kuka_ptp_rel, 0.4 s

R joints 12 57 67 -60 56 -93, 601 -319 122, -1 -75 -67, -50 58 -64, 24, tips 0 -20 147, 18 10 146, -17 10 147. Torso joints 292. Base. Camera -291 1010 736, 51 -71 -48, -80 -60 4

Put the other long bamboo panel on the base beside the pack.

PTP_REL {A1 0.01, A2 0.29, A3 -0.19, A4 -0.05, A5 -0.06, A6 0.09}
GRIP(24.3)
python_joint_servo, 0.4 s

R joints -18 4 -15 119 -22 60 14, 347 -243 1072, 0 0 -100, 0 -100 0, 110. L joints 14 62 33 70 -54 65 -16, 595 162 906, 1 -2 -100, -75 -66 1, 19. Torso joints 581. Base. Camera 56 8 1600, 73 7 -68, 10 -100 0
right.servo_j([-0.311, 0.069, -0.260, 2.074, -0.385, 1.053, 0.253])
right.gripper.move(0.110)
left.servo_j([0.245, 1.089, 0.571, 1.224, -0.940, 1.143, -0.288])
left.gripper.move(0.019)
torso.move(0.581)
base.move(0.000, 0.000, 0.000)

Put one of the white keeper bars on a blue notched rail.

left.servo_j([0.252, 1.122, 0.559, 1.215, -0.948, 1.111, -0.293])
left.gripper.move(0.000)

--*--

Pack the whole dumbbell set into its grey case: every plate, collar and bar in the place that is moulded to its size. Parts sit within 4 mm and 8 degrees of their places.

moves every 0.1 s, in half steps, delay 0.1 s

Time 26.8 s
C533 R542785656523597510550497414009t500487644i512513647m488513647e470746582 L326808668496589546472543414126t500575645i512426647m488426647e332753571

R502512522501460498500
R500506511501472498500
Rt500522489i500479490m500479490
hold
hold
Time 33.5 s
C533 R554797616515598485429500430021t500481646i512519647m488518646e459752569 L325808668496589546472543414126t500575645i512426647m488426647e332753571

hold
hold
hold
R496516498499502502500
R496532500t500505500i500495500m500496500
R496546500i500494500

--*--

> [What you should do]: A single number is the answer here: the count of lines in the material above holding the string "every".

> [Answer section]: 2